Lovisenberg Diakonale Hospital, Lovisenberggata 17, Oslo, Norway.
Acupunct Med. 2011 Mar;29(1):9-15. doi: 10.1136/aim.2010.002915. Epub 2010 Dec 18.
To investigate the effectiveness of acupuncture and acupressure as supplements to standard treatment for postoperative vomiting in children undergoing tonsillectomy and/or adenoidectomy.
A pragmatic, open, block-randomised controlled trial. The results were analysed according to the intention-to-treat principle. The study was conducted without extra resources in a normal setting at the day-surgery department of Lovisenberg Diakonale Hospital in Oslo. 154 children with an American Society of Anesthesiologists grade 1-2, weighing at least 10 kg, were included. Children with concomitant gastrointestinal diseases, emesis or antiemetic treatment <24 h preoperatively, rash or local infection over the actual acupuncture points were excluded together with patients whose parents' informed consent could not be obtained.

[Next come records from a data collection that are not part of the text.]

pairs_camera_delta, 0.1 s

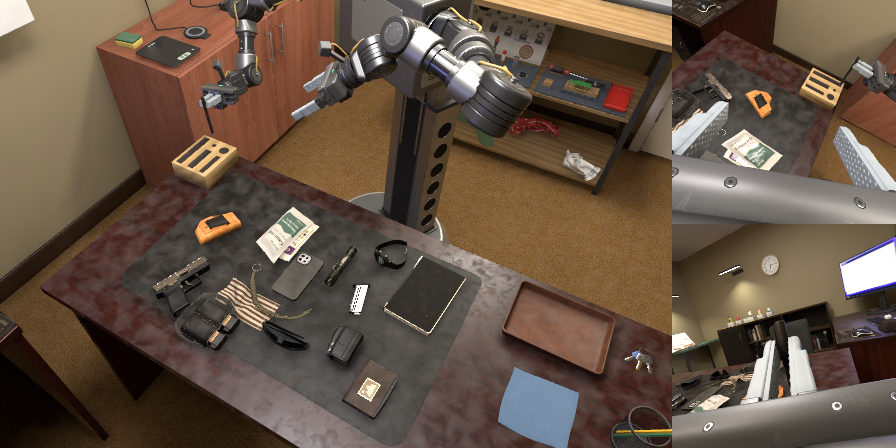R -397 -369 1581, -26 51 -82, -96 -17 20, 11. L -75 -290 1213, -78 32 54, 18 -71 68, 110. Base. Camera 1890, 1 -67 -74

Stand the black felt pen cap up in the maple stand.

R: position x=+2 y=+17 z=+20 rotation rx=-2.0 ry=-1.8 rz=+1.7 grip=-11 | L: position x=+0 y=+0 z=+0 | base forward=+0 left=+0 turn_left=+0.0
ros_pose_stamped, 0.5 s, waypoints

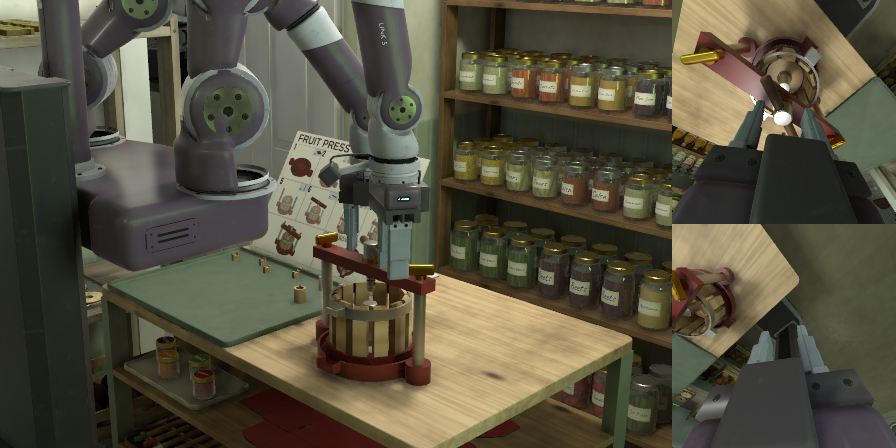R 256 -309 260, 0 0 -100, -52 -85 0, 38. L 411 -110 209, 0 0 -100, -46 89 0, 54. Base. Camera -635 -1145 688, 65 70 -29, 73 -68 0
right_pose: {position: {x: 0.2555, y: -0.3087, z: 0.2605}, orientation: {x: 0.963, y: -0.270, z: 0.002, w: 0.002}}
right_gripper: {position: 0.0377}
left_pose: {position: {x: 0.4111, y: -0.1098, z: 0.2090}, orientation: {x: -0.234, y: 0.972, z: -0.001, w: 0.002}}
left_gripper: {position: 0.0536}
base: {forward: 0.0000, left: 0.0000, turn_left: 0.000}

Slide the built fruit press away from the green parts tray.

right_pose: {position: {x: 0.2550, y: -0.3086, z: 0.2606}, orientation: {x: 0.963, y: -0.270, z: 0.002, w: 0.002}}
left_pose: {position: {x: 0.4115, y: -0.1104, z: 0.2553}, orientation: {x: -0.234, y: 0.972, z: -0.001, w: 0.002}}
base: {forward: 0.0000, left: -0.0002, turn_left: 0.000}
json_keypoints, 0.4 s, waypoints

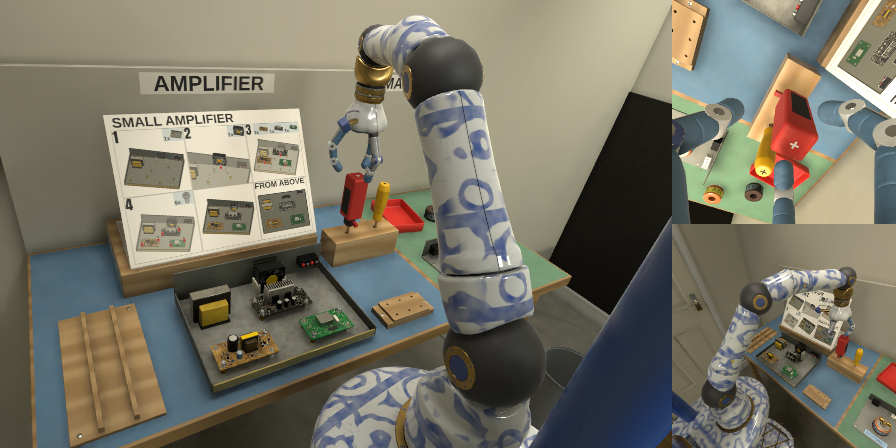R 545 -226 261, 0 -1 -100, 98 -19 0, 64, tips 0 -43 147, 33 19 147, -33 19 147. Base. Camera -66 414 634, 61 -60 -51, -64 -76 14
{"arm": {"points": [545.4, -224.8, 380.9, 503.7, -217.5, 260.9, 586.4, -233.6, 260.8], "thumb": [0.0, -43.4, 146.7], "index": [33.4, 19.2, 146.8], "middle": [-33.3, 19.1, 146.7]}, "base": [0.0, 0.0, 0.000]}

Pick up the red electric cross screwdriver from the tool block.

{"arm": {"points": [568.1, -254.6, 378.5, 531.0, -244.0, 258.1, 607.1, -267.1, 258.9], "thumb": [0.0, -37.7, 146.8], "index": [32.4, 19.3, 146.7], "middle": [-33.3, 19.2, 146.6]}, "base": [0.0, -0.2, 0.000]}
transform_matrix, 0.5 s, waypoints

The intervention group received acupuncture at pericardium 6 bilaterally, at a depth of approximately 0.7 cm with a median of 21 min during anaesthesia, followed by acupressure wristbands for 24 h and standard treatment. The control group received standard treatment. The primary end point was the occurrence of vomiting or retching during 24 h postoperatively.
Children in the acustimulation group experienced less retching and vomiting than the control group-46.8% versus 66.2% (p=0.015). The effect of acustimulation was specifically pronounced in girls and children aged 1-3 years.

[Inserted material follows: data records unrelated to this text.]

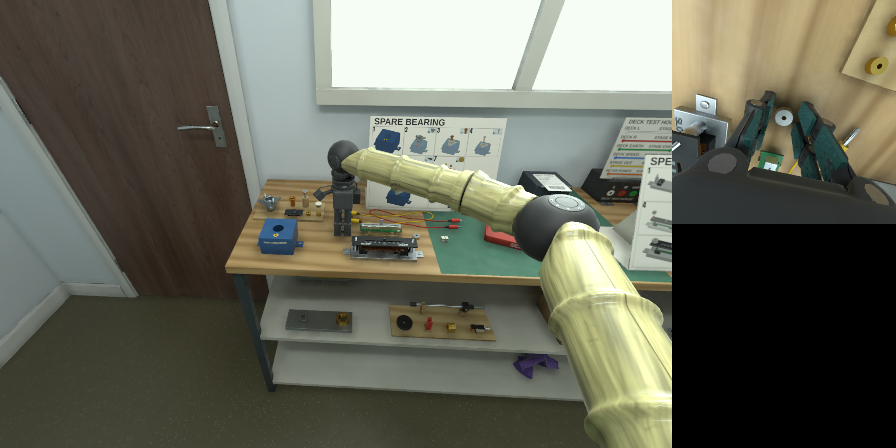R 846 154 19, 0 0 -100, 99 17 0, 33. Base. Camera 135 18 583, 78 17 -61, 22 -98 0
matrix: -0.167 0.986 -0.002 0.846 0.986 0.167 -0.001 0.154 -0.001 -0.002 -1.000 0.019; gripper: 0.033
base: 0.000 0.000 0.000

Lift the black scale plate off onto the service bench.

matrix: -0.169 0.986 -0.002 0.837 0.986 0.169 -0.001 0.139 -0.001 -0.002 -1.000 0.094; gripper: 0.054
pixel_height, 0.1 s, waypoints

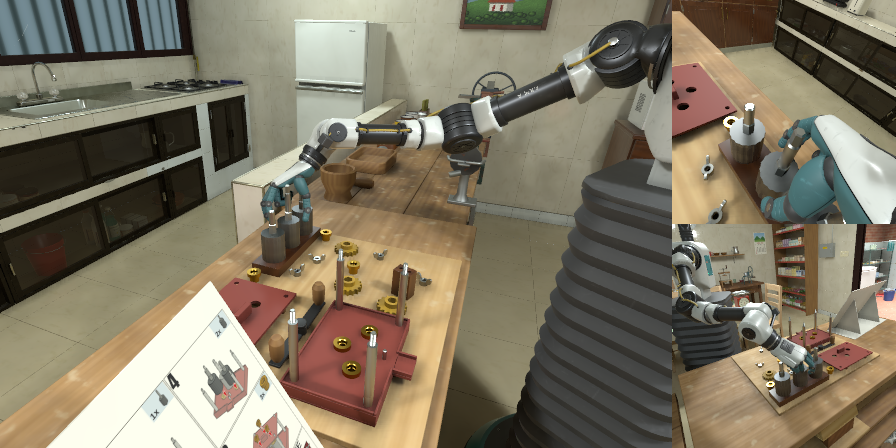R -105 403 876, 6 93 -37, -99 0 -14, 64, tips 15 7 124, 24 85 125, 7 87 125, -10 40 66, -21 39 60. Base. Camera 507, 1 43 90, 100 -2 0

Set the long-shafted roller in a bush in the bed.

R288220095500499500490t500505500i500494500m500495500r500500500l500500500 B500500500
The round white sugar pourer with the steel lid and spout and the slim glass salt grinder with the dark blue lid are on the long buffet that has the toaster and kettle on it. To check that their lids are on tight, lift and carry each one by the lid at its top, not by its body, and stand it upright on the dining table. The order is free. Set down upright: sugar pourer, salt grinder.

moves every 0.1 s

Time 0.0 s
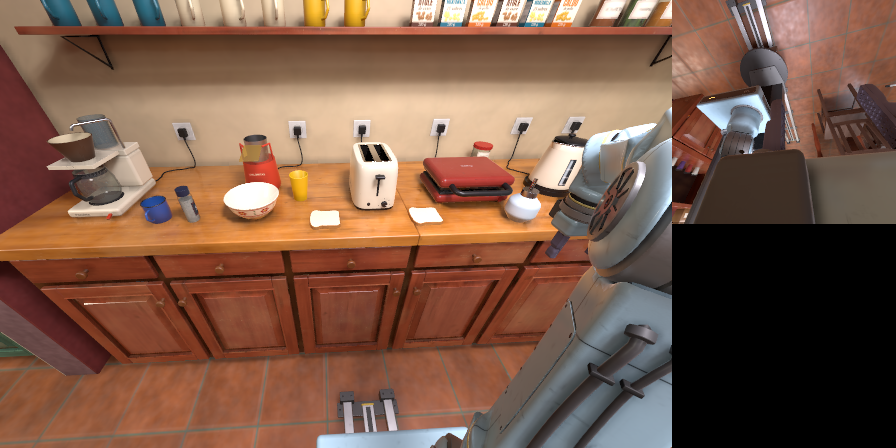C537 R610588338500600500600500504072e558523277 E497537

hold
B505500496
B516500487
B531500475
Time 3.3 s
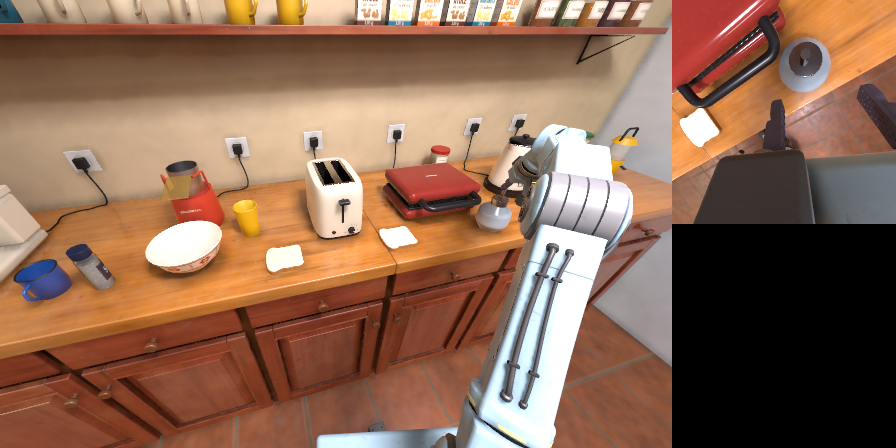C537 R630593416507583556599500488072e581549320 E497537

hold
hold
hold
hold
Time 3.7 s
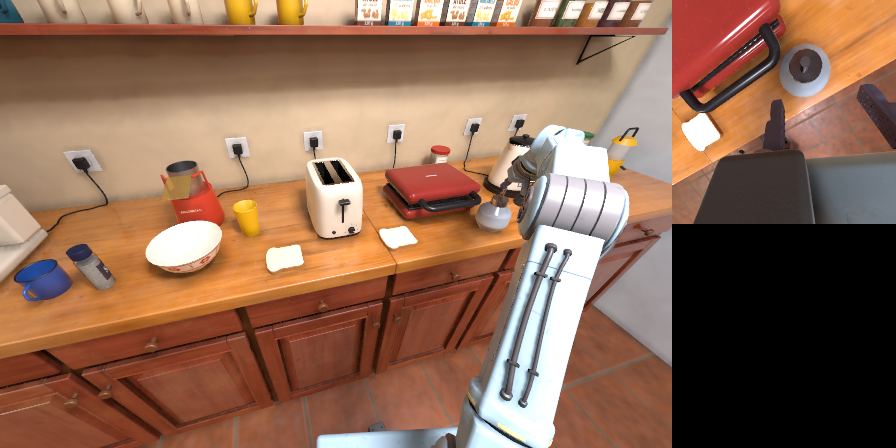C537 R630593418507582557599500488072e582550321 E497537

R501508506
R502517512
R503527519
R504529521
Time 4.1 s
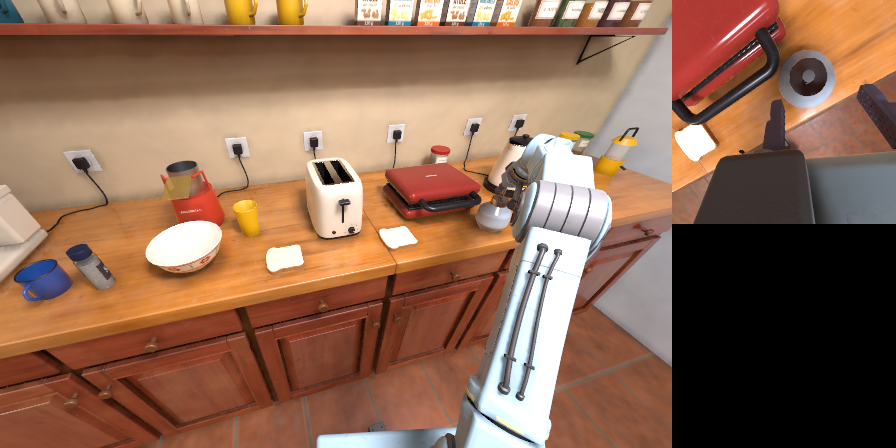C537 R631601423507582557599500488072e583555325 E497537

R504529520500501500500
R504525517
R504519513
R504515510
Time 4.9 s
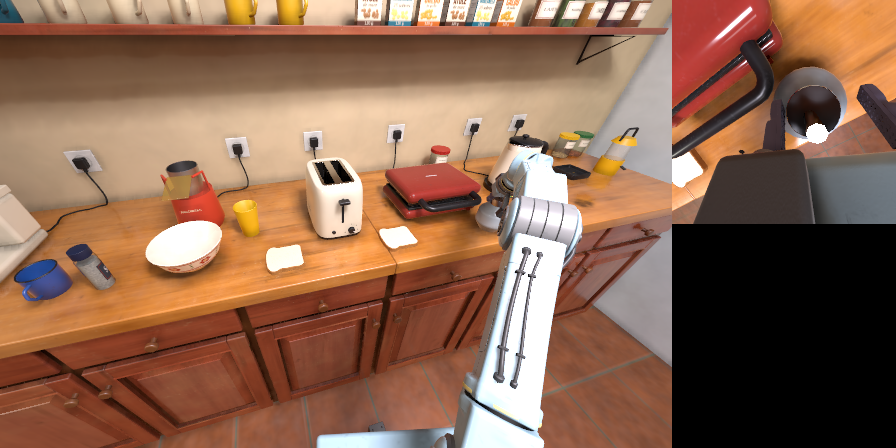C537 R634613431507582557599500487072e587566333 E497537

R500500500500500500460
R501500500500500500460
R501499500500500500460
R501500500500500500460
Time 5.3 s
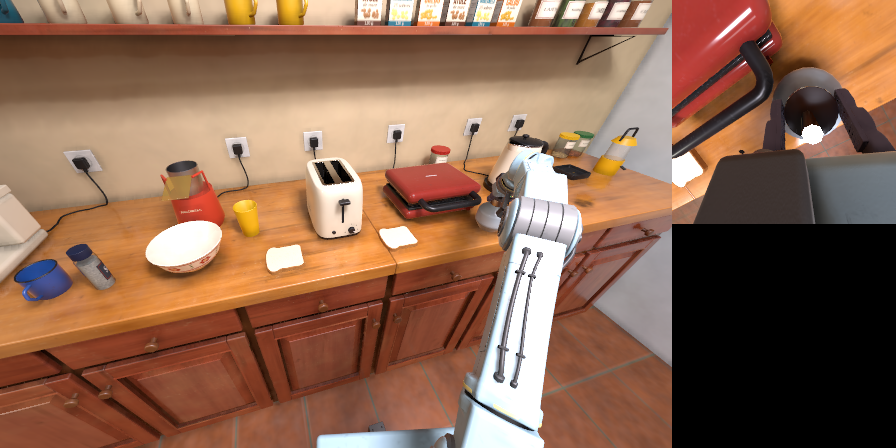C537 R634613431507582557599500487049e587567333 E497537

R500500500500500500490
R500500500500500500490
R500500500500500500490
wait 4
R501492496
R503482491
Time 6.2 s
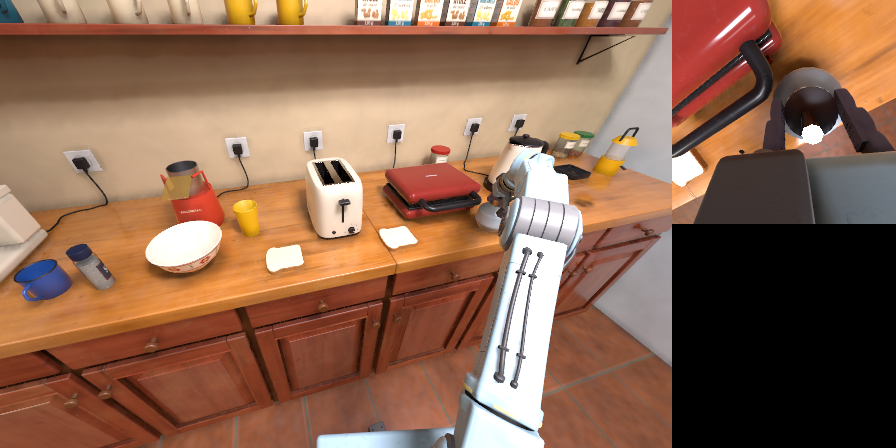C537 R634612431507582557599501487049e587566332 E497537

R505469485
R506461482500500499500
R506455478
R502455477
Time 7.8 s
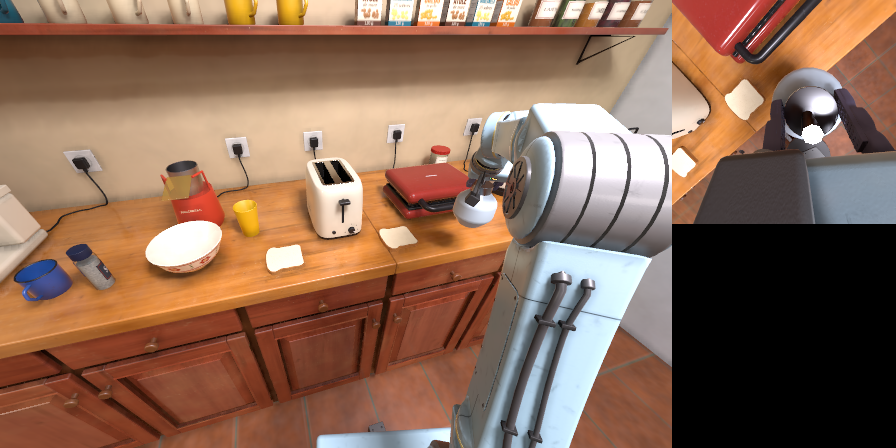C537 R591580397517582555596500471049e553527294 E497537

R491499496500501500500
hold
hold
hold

This trial indicates the effectiveness of acustimulation as an adjunct to standard treatment. The results should encourage and promote the implementation of acustimulation for postoperative vomiting in children undergoing adenoidectomy or tonsillectomy.
研究针刺和指压作为扁桃体切除术和/或腺样体切除术患儿标准治疗的辅助手段对术后呕吐的疗效。
采用实用、开放、区组随机对照试验。根据意向治疗原则分析结果。该研究在奥斯陆的 Lovisenberg 迪肯纳医院日间手术部在正常环境中进行,未额外投入资源。纳入 154 名美国麻醉医师协会分级 1-2 级、体重至少 10 kg 的儿童。排除伴有胃肠道疾病、术前 24 小时内呕吐或止吐治疗、针刺点有皮疹或局部感染以及父母未签署知情同意书的患儿。干预组在麻醉期间双侧心包 6 穴针刺,深度约 0.7 cm,中位数 21 分钟,然后使用按压腕带 24 小时,并给予标准治疗。对照组给予标准治疗。主要终点是术后 24 小时内呕吐或干呕的发生情况。
与对照组(46.8%比 66.2%,p=0.015)相比,接受声刺激的患儿干呕和呕吐的发生率较低。声刺激的效果在女孩和 1-3 岁儿童中更为显著。
本试验表明声刺激作为标准治疗的辅助手段是有效的。结果应鼓励并促进在腺样体切除术或扁桃体切除术后呕吐的患儿中实施声刺激。